While most would agree there should be accountability with charities in how it uses donor dollars, these rating systems have a tendency to only focus on these numbers through analysis of what is knowns as the IRS-990 form. An imperfect form to be sure, but one created with the intention of tax exemption status and not what it is currently being used for – analysis of success of a charity.

The prominence of these sites, and the active communities that interact and add reviews to them, bring new challenges for charities already battling with a lack of resources. To keep up with the unrealistic expectations of financial frugality, some charities have started to change how they fill out their 990 forms. In order to fall under the 20% overhead ratio, some are pushing fundraising and administrative expenses to other areas of their budgeting so as to seem more efficient in the eyes of donors, but also in effect making this system of analysis useless moving forward.

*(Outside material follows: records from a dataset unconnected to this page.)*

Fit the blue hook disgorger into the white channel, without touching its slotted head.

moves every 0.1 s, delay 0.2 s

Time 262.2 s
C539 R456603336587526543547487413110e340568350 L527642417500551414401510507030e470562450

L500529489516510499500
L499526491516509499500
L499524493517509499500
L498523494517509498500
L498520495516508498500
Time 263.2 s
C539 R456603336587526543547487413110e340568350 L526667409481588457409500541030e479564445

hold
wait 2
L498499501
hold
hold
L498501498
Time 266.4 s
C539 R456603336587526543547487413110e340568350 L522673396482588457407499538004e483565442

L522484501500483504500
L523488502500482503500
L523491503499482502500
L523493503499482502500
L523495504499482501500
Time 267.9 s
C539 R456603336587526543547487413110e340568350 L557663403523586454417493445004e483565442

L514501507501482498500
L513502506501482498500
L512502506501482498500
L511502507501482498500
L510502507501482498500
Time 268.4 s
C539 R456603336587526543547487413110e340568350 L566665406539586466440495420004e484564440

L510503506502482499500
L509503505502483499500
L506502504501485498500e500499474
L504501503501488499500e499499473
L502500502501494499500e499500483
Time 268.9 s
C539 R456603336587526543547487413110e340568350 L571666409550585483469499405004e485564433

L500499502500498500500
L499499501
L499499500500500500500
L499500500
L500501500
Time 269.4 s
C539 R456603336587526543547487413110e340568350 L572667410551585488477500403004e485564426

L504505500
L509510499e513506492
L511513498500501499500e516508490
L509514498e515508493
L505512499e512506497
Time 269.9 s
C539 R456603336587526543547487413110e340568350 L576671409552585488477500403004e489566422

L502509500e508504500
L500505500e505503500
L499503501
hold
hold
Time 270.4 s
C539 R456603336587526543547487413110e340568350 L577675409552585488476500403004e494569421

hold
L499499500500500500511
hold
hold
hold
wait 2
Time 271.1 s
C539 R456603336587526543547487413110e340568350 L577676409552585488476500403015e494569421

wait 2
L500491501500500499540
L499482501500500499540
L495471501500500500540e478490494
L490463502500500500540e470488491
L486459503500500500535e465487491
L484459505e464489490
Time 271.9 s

When not reorganizing their financial figures to fit the mold, most are also cutting back in key areas. Infrastructure is usually one of the first pieces to be left behind in a nonprofits budget – but when staff use outdated and slow technologies that belabor their efforts and slow down their work, what is really being saved? How does spending less on operations, fundraising, and administrative tasks truly show the value and impact a charity is having in its community?

This is not an easy problem to fix, and likely any nonprofit that breaks away from convention and fights back against these rigid requirements will find themselves ostracized from the giving community. But changes do need to take place. Nonprofits will continue to struggle to make long term and significant social change if they are hampered by antiquated and obtuse policies.  If donors considered their gift as more of an investment, than a charitable offering, would there be less need for intense bureaucratic oversight? How much time and resources are wasted by nonprofit organizations each year in the pursuit of creating transparency? The next time you look into the rating of a charity before donating, take a moment to think why you are donating. Is it to make an impact in your community? Is that something you can determine just by looking at the bottom line?